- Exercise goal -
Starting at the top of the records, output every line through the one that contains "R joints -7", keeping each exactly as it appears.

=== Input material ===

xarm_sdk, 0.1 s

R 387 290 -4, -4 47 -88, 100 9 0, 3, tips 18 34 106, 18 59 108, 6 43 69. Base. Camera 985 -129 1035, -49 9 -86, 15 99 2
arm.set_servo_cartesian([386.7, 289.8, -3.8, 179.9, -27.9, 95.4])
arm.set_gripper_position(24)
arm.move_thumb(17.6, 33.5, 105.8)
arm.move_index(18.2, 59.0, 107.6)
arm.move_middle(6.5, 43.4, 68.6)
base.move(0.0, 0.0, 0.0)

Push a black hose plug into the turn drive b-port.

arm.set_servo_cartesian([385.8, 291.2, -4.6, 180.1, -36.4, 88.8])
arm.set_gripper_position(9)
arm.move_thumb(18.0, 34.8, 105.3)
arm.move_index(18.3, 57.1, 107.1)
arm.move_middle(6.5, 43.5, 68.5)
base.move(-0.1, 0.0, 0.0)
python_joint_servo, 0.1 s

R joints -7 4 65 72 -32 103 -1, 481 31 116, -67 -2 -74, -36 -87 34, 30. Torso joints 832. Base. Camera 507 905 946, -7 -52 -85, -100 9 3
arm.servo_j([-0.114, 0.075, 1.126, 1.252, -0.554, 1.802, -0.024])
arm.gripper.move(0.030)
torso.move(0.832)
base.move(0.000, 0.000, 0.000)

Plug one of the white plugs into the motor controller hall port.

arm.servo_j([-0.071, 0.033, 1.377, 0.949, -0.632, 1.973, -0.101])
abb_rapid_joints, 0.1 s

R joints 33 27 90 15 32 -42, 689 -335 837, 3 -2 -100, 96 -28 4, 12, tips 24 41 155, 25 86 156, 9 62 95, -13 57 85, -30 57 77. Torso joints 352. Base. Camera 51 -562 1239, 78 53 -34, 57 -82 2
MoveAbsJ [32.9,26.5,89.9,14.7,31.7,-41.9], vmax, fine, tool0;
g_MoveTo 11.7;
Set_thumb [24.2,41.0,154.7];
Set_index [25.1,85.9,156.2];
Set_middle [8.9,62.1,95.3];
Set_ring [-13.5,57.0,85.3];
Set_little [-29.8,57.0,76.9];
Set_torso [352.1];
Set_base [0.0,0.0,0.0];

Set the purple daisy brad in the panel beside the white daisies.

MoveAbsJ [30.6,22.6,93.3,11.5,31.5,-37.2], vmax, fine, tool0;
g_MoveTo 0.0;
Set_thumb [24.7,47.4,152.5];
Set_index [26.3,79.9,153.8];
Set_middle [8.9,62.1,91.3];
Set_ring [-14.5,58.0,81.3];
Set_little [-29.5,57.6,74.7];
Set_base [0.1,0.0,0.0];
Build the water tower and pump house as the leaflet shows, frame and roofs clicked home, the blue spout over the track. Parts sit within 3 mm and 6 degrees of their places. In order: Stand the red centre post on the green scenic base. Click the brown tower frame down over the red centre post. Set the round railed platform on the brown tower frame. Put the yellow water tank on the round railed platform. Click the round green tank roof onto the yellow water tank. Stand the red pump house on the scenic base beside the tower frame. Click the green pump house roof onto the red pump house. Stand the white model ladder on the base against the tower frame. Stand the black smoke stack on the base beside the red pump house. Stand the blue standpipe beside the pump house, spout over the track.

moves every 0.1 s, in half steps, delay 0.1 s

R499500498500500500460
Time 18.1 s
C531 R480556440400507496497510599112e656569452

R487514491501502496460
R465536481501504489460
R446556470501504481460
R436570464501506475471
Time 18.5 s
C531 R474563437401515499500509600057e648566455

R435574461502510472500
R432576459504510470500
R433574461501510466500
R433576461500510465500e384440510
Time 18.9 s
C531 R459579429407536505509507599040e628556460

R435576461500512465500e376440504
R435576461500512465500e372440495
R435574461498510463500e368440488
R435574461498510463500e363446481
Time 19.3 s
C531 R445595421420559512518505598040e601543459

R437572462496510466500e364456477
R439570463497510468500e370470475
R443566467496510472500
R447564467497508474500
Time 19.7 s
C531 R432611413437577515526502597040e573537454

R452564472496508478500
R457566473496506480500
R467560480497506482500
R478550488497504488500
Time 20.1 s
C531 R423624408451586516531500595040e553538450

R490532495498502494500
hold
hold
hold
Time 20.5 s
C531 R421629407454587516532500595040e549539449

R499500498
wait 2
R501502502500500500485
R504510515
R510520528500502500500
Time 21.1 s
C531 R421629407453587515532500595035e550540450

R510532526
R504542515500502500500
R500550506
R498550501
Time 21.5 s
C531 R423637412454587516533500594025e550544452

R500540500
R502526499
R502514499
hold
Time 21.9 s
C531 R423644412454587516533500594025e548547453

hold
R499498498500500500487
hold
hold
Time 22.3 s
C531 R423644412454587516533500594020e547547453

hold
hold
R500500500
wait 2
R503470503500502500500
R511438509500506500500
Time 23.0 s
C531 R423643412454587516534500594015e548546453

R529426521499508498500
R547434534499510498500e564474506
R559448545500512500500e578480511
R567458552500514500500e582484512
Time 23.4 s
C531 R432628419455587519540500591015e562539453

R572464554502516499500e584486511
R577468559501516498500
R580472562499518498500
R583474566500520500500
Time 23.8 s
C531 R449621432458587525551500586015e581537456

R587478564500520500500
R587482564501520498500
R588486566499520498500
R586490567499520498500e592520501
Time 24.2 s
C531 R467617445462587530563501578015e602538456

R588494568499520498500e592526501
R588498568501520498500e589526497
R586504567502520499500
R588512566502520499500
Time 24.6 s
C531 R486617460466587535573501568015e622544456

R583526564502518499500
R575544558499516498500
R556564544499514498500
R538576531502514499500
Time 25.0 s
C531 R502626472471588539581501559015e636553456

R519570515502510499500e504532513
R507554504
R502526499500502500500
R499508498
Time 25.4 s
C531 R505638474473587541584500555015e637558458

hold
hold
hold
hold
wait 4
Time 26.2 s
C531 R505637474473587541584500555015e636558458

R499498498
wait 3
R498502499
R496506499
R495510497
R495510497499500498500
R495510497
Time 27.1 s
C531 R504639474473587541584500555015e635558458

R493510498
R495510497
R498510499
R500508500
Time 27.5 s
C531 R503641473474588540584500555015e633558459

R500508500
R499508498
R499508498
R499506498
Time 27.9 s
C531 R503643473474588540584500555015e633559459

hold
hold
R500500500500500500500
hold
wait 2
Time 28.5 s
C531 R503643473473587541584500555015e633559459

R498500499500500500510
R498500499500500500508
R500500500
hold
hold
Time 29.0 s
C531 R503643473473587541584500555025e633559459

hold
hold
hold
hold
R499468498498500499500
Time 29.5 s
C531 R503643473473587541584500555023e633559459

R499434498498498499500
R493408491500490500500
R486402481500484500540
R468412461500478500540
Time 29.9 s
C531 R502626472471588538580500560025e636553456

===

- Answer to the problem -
xarm_sdk, 0.1 s

R 387 290 -4, -4 47 -88, 100 9 0, 3, tips 18 34 106, 18 59 108, 6 43 69. Base. Camera 985 -129 1035, -49 9 -86, 15 99 2
arm.set_servo_cartesian([386.7, 289.8, -3.8, 179.9, -27.9, 95.4])
arm.set_gripper_position(24)
arm.move_thumb(17.6, 33.5, 105.8)
arm.move_index(18.2, 59.0, 107.6)
arm.move_middle(6.5, 43.4, 68.6)
base.move(0.0, 0.0, 0.0)

Push a black hose plug into the turn drive b-port.

arm.set_servo_cartesian([385.8, 291.2, -4.6, 180.1, -36.4, 88.8])
arm.set_gripper_position(9)
arm.move_thumb(18.0, 34.8, 105.3)
arm.move_index(18.3, 57.1, 107.1)
arm.move_middle(6.5, 43.5, 68.5)
base.move(-0.1, 0.0, 0.0)
python_joint_servo, 0.1 s

R joints -7 4 65 72 -32 103 -1, 481 31 116, -67 -2 -74, -36 -87 34, 30. Torso joints 832. Base. Camera 507 905 946, -7 -52 -85, -100 9 3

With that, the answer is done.